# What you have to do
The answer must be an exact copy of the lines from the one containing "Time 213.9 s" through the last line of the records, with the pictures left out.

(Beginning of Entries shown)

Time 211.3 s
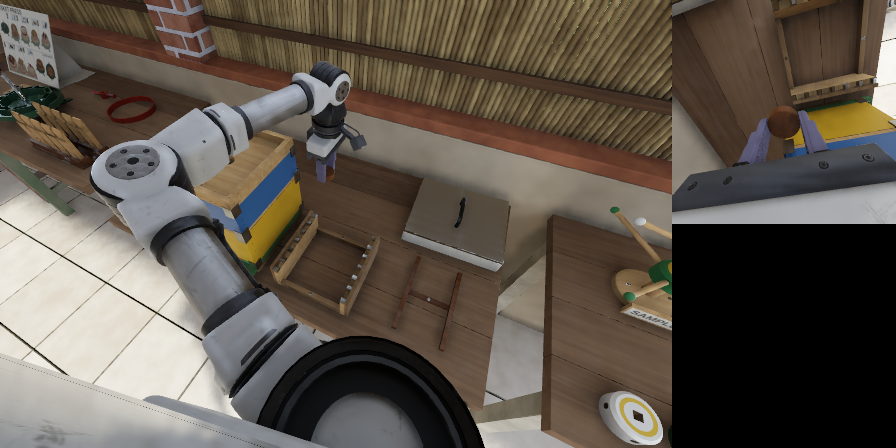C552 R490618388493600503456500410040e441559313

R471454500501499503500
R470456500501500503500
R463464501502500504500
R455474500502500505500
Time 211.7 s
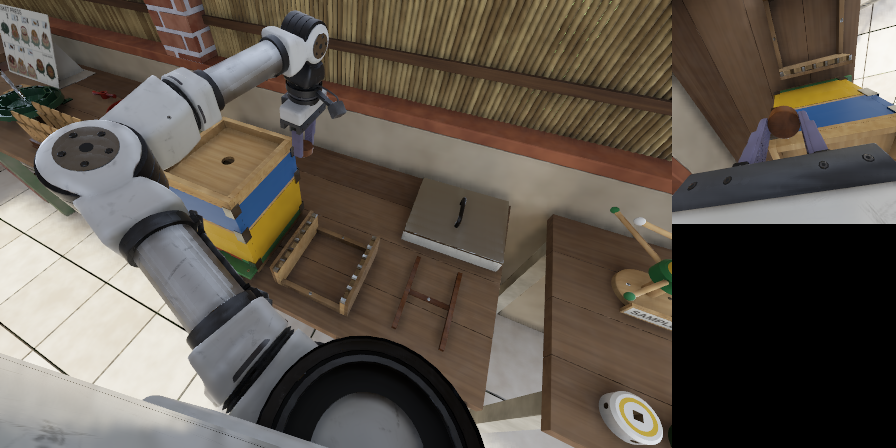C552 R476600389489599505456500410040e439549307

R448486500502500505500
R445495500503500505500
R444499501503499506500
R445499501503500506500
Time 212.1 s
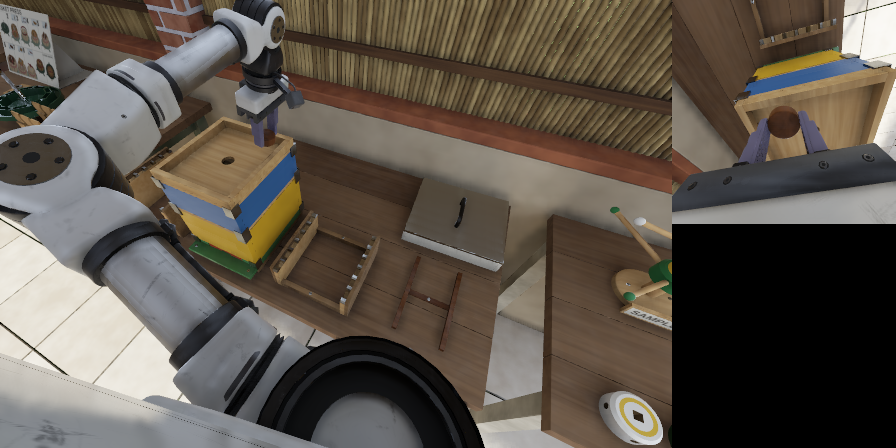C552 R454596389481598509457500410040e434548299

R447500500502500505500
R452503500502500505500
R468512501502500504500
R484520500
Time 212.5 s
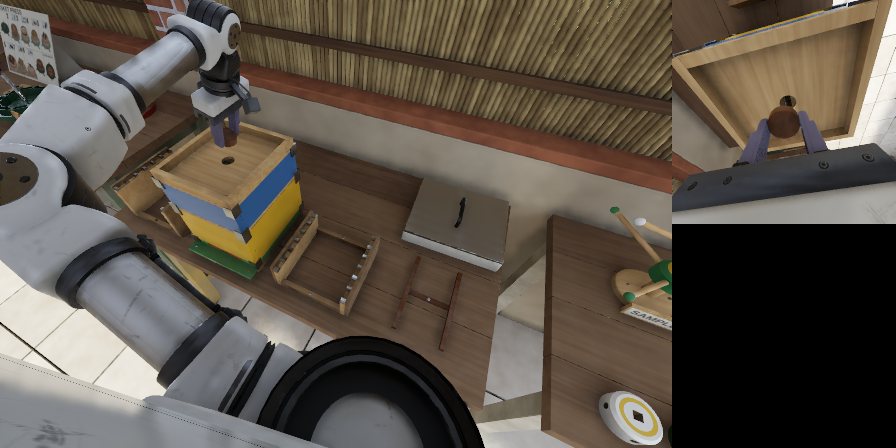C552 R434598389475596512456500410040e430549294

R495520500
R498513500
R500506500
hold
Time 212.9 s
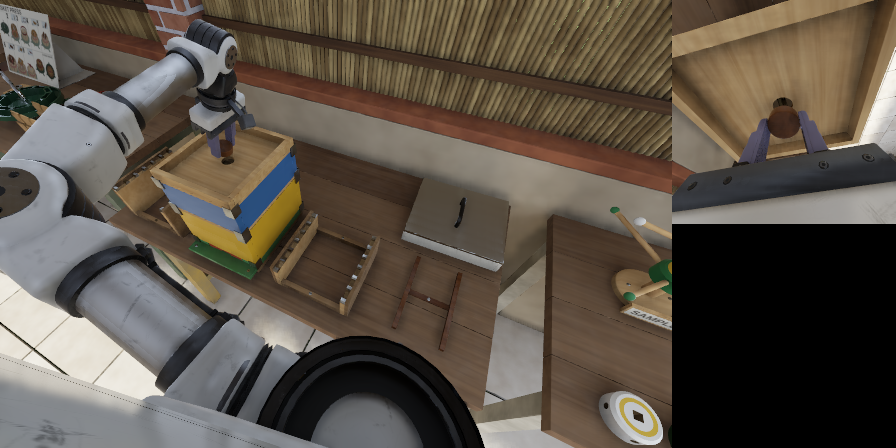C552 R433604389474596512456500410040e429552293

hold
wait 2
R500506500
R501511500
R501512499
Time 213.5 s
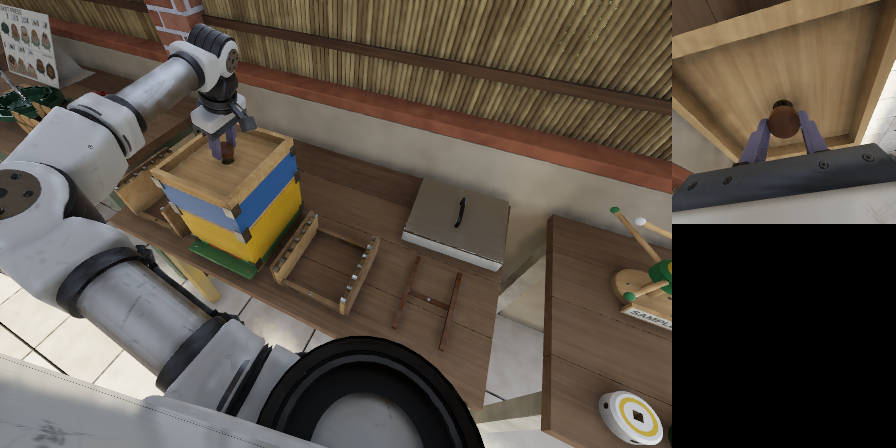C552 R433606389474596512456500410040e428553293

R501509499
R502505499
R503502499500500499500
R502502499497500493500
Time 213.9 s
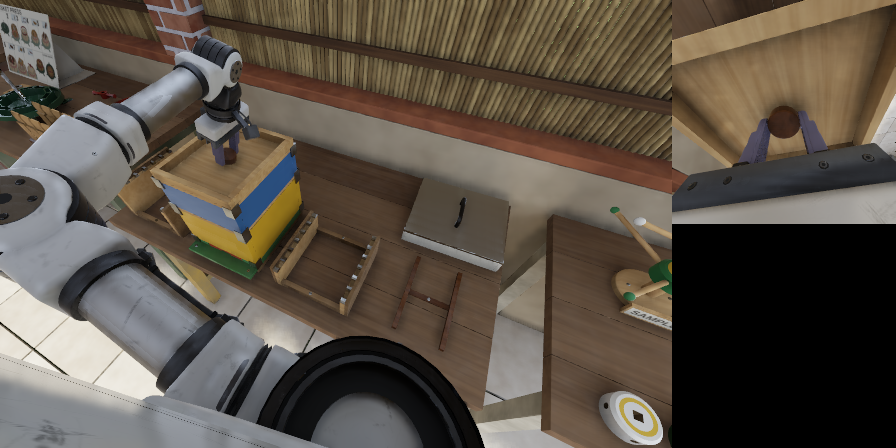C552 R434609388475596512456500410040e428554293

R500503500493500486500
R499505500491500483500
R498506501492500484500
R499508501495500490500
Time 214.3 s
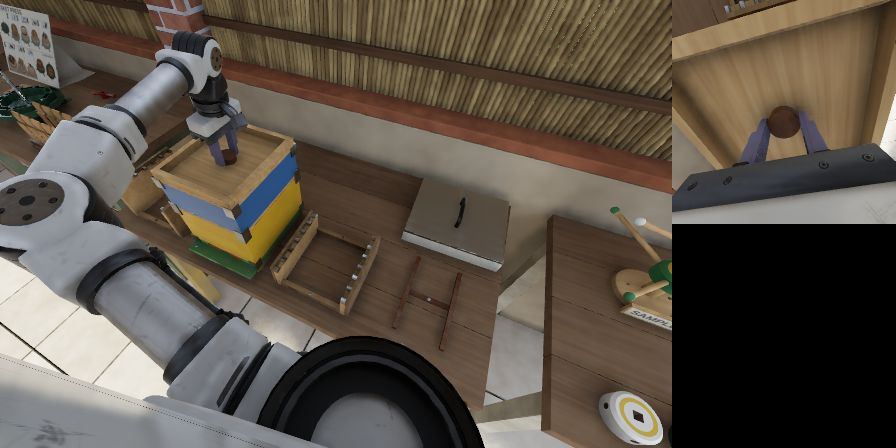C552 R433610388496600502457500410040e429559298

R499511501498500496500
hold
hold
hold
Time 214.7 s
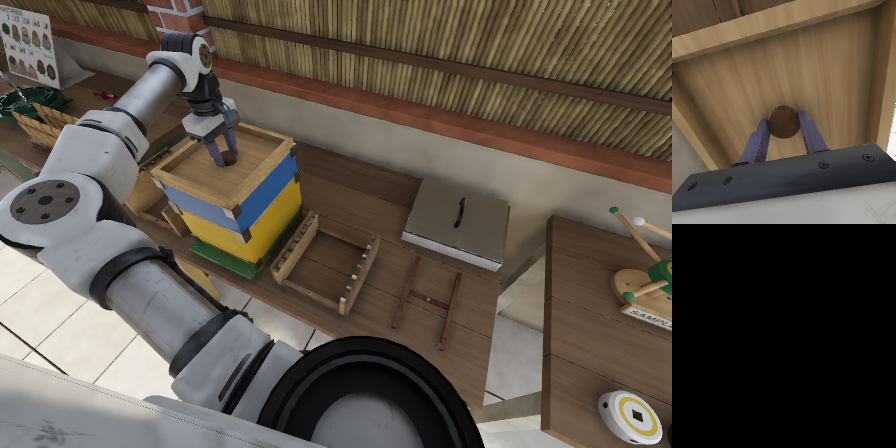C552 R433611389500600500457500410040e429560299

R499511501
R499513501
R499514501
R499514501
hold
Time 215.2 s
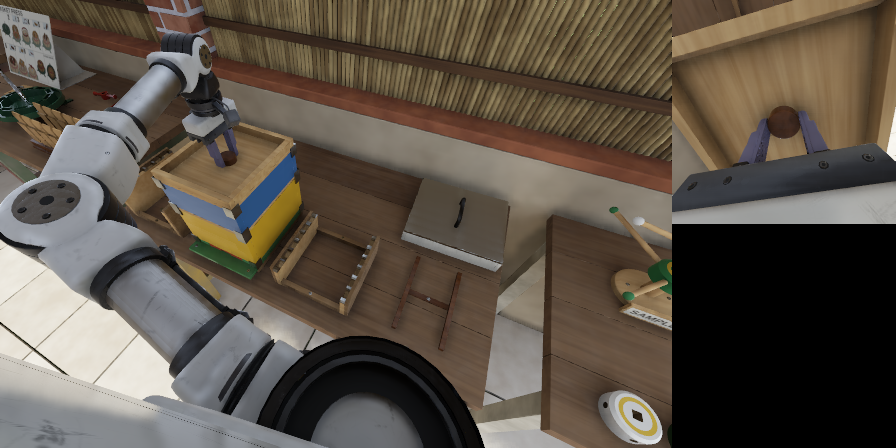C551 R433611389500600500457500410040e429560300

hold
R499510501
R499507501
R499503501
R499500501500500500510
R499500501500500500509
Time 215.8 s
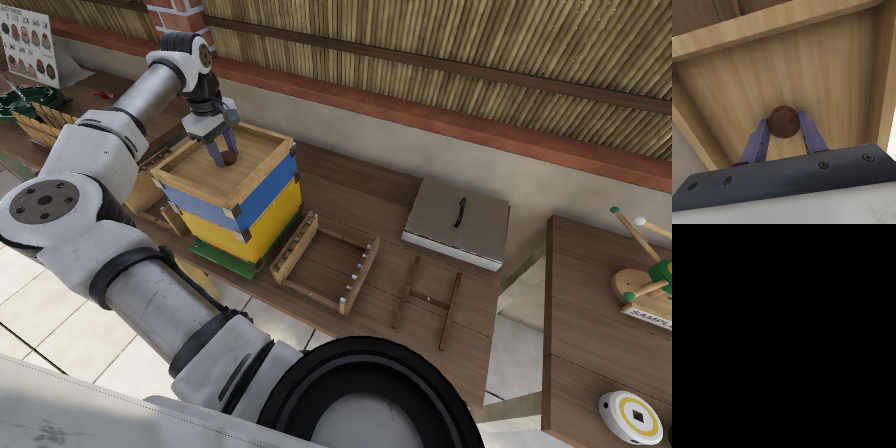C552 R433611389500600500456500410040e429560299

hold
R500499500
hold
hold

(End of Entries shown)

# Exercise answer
Time 213.9 s
C552 R434609388475596512456500410040e428554293

R500503500493500486500
R499505500491500483500
R498506501492500484500
R499508501495500490500
Time 214.3 s
C552 R433610388496600502457500410040e429559298

R499511501498500496500
hold
hold
hold
Time 214.7 s
C552 R433611389500600500457500410040e429560299

R499511501
R499513501
R499514501
R499514501
hold
Time 215.2 s
C551 R433611389500600500457500410040e429560300

hold
R499510501
R499507501
R499503501
R499500501500500500510
R499500501500500500509
Time 215.8 s
C552 R433611389500600500456500410040e429560299

hold
R500499500
hold
hold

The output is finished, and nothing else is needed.